If Jimmy fails to score he is injured, sick, unlucky or the victim of a jealous teammate who won’t pass. If Alice isn’t playing regularly, the coach is obviously an idiot. The officiating sucks, nearly everybody comments on it, and several are loud; at least one parent is even pretty nasty about it. If Jean doesn’t make the All-Star team (or the varsity) lawyers will be consulted, potential remedies considered and threats offered. Any evidence suggesting that Jerry is not a future Hall-of-Famer (and remember, there is only a 0.03 percent — not 3 percent — chance of a high school basketball player — much less a youth player — playing professionally, per the NCAA) is thoroughly and utterly rejected (if not refuted). Violence may be threatened.
You will have probably chuckled knowingly at what transpired as it is so perfectly and profoundly predictable.
This test will establish the reality of confirmation bias – the idea that we tend to see only what we want to see, as noted above – beyond any reasonable doubt. It will likely seem to have been both obvious and ridiculous.

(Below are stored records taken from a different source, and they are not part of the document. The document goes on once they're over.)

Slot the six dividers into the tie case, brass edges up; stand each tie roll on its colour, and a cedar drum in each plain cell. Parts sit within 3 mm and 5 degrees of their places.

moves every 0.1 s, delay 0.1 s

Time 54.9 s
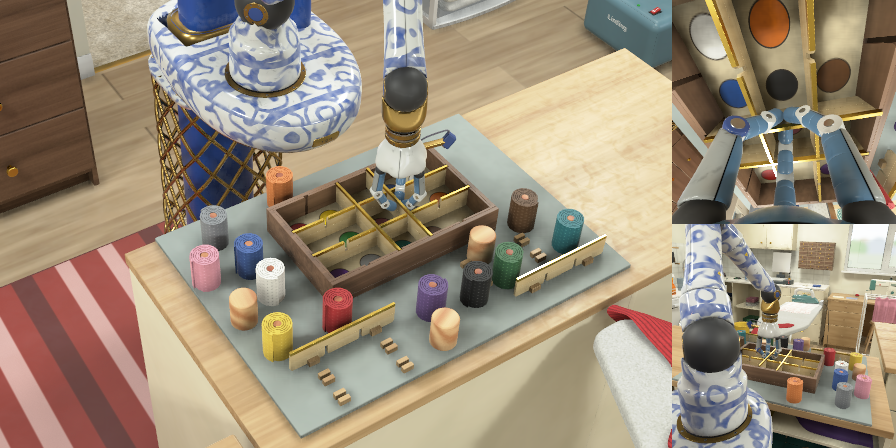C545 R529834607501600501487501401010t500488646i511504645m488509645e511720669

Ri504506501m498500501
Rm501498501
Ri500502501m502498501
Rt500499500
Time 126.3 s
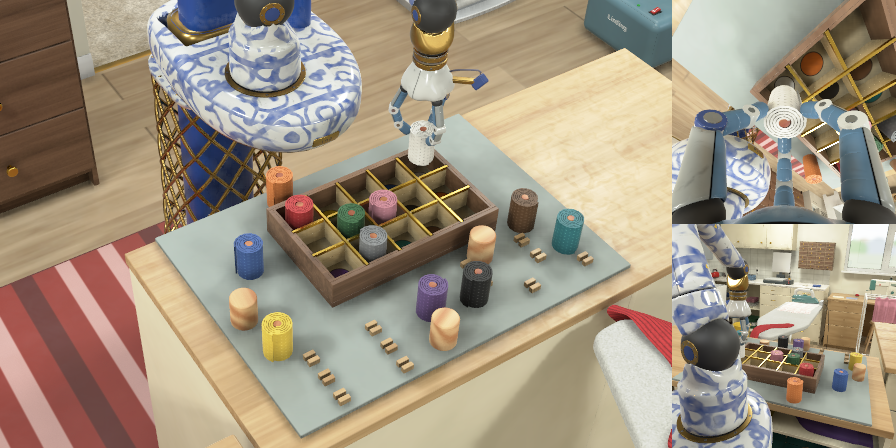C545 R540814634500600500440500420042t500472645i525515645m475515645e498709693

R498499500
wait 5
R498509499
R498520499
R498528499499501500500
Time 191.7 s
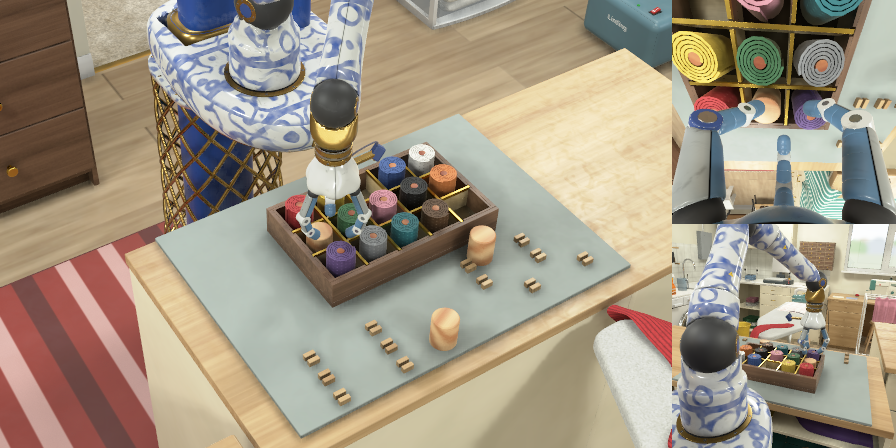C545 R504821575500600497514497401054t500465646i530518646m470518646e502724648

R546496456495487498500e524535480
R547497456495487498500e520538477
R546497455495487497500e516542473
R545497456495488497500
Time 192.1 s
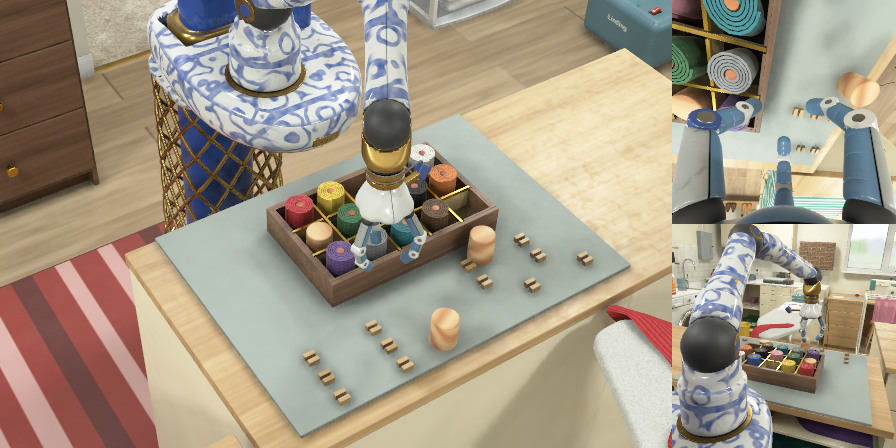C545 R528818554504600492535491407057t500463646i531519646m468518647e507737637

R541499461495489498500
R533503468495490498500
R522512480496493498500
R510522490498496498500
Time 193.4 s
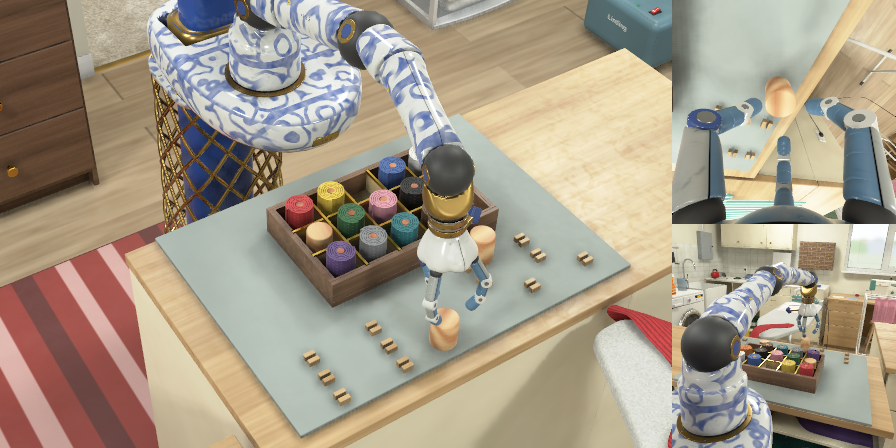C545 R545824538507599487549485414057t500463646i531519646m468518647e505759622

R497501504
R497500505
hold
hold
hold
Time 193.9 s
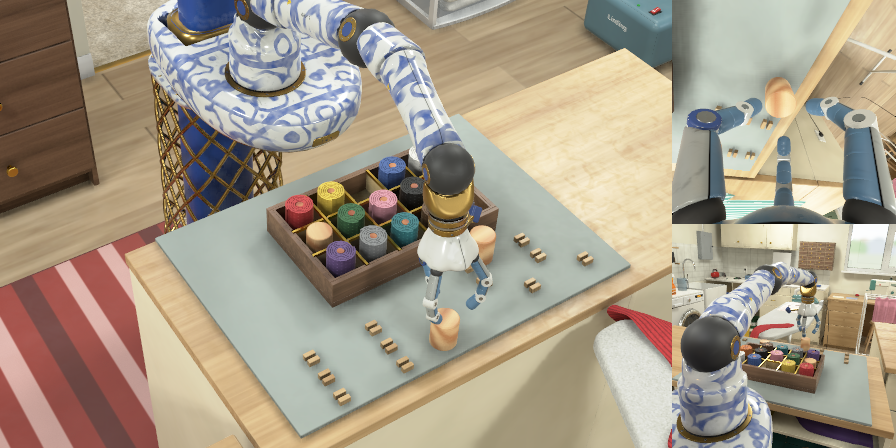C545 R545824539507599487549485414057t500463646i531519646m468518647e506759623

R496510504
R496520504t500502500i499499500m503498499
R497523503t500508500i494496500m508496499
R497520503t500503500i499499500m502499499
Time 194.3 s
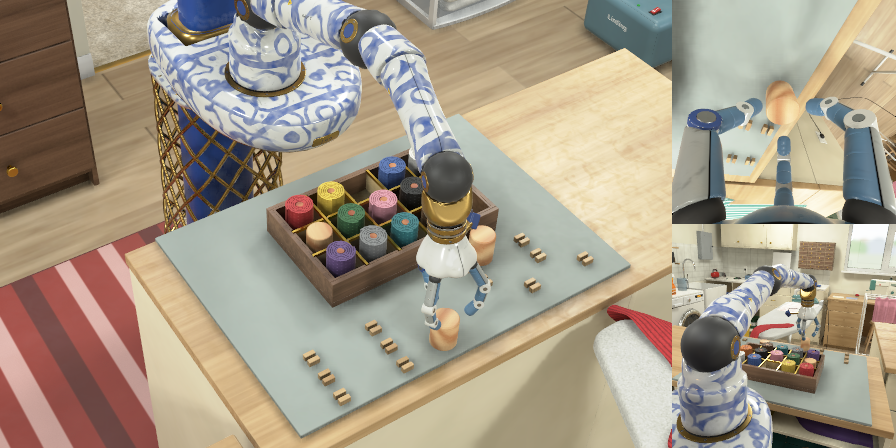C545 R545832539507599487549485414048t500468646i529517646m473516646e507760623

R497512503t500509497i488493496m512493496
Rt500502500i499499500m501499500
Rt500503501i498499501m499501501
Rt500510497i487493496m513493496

It’s parents being parents, par for the course. How could they be so silly?
You and the observer probably even commented upon the abject silliness during the game. I hope you were discreet.
Ben Roethlisberger, two-time Super Bowl winner and Pro Bowl quarterback of the Pittsburgh Steelers, didn’t play QB in high school until his senior year because the coach’s son – one year older – was the starter. The coach was no doubt certain that he was making an entirely objective evaluation and doing what was best for the team. He still thinks he was right (of course). That’s confirmation bias. The absurdity surprises none of us.
Next discuss your game. Your – oops, I mean your child’s – game. In the unlikely event that you didn’t cheat and read this entire entry before embarking on the experiment, and if you are scrupulously honest, you will recall that at your child’s game, you were no better than the parents at the second game. You likely would have denied that you were like them, of course. And if you were a jerk, you will make excuses as to why that game was unusual (“the officiating was especially bad” or “Alicia’s coach is particularly incompetent”).
Perhaps you were careful not to blame the coach entirely for his (it’s almost always a him, even for girls) inadequacies (maybe he isn’t experienced enough or well enough trained). Perhaps you weren’t as loud as others or only thought what others said out loud. Perhaps you’re really an expert where the previous parents weren’t and thus qualified to make the observations. Perhaps you’re even embarrassed at the realization of what you thought and did.
As noted above. we all suffer from cognitive and behavioral biases that poison any realistic hope we may have for objective analysis, especially about those closest to us and in whom we have the most invested. As the economists say, we have really strong priors (illustrated hysterically if very crudely here). If we are aware, we will frequently recognize it in others – especially the most egregious examples. But we will almost never recognize it in ourselves. That’s because everybody else is expressing opinions while we are stating facts, or so we are convinced. We are all derps who herp far too often. Here’s Sheldon Cooper again.
“Don’t you think if I were wrong I’d know it?”
That reality – that failing – is bias blindness. It’s our inability or unwillingness, even if and when we see it in others, to see the biases that beset us. Bias is everywhere. So is bias blindness, no matter how willing – and even eager – we are to deny it.